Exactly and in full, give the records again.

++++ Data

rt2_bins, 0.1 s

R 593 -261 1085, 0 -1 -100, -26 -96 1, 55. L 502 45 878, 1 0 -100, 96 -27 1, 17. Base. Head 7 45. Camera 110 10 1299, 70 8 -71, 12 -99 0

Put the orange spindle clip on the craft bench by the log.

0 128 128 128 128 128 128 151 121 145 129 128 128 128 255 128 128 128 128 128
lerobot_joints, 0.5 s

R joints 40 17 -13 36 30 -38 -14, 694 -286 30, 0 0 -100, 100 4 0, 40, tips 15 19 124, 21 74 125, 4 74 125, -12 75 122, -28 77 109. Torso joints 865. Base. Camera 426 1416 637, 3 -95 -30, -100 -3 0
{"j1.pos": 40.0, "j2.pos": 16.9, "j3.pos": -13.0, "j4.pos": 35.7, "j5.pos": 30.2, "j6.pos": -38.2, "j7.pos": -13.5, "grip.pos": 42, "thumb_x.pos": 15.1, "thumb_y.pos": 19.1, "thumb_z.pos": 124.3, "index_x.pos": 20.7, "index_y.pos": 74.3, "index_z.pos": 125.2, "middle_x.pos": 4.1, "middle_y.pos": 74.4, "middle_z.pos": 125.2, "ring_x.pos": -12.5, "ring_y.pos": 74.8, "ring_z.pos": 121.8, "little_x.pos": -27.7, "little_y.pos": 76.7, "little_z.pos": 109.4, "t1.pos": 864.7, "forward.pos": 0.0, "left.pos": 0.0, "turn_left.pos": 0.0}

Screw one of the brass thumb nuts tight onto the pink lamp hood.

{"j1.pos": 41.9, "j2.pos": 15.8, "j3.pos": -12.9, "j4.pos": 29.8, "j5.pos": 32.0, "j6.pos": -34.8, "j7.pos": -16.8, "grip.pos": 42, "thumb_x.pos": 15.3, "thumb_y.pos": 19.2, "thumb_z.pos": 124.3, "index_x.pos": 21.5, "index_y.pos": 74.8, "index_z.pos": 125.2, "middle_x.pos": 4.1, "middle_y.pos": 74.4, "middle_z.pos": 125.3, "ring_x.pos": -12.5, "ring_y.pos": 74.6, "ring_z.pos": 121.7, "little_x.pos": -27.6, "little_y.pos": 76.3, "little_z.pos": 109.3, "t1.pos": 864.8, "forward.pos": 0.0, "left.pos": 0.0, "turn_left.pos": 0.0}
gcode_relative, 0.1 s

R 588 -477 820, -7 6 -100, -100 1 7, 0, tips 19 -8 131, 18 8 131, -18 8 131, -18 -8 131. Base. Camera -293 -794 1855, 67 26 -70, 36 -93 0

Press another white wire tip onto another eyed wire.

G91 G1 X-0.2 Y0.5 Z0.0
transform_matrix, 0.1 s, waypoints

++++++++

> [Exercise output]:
rt2_bins, 0.1 s

R 593 -261 1085, 0 -1 -100, -26 -96 1, 55. L 502 45 878, 1 0 -100, 96 -27 1, 17. Base. Head 7 45. Camera 110 10 1299, 70 8 -71, 12 -99 0

Put the orange spindle clip on the craft bench by the log.

0 128 128 128 128 128 128 151 121 145 129 128 128 128 255 128 128 128 128 128
lerobot_joints, 0.5 s

R joints 40 17 -13 36 30 -38 -14, 694 -286 30, 0 0 -100, 100 4 0, 40, tips 15 19 124, 21 74 125, 4 74 125, -12 75 122, -28 77 109. Torso joints 865. Base. Camera 426 1416 637, 3 -95 -30, -100 -3 0
{"j1.pos": 40.0, "j2.pos": 16.9, "j3.pos": -13.0, "j4.pos": 35.7, "j5.pos": 30.2, "j6.pos": -38.2, "j7.pos": -13.5, "grip.pos": 42, "thumb_x.pos": 15.1, "thumb_y.pos": 19.1, "thumb_z.pos": 124.3, "index_x.pos": 20.7, "index_y.pos": 74.3, "index_z.pos": 125.2, "middle_x.pos": 4.1, "middle_y.pos": 74.4, "middle_z.pos": 125.2, "ring_x.pos": -12.5, "ring_y.pos": 74.8, "ring_z.pos": 121.8, "little_x.pos": -27.7, "little_y.pos": 76.7, "little_z.pos": 109.4, "t1.pos": 864.7, "forward.pos": 0.0, "left.pos": 0.0, "turn_left.pos": 0.0}

Screw one of the brass thumb nuts tight onto the pink lamp hood.

{"j1.pos": 41.9, "j2.pos": 15.8, "j3.pos": -12.9, "j4.pos": 29.8, "j5.pos": 32.0, "j6.pos": -34.8, "j7.pos": -16.8, "grip.pos": 42, "thumb_x.pos": 15.3, "thumb_y.pos": 19.2, "thumb_z.pos": 124.3, "index_x.pos": 21.5, "index_y.pos": 74.8, "index_z.pos": 125.2, "middle_x.pos": 4.1, "middle_y.pos": 74.4, "middle_z.pos": 125.3, "ring_x.pos": -12.5, "ring_y.pos": 74.6, "ring_z.pos": 121.7, "little_x.pos": -27.6, "little_y.pos": 76.3, "little_z.pos": 109.3, "t1.pos": 864.8, "forward.pos": 0.0, "left.pos": 0.0, "turn_left.pos": 0.0}
gcode_relative, 0.1 s

R 588 -477 820, -7 6 -100, -100 1 7, 0, tips 19 -8 131, 18 8 131, -18 8 131, -18 -8 131. Base. Camera -293 -794 1855, 67 26 -70, 36 -93 0

Press another white wire tip onto another eyed wire.

G91 G1 X-0.2 Y0.5 Z0.0
transform_matrix, 0.1 s, waypoints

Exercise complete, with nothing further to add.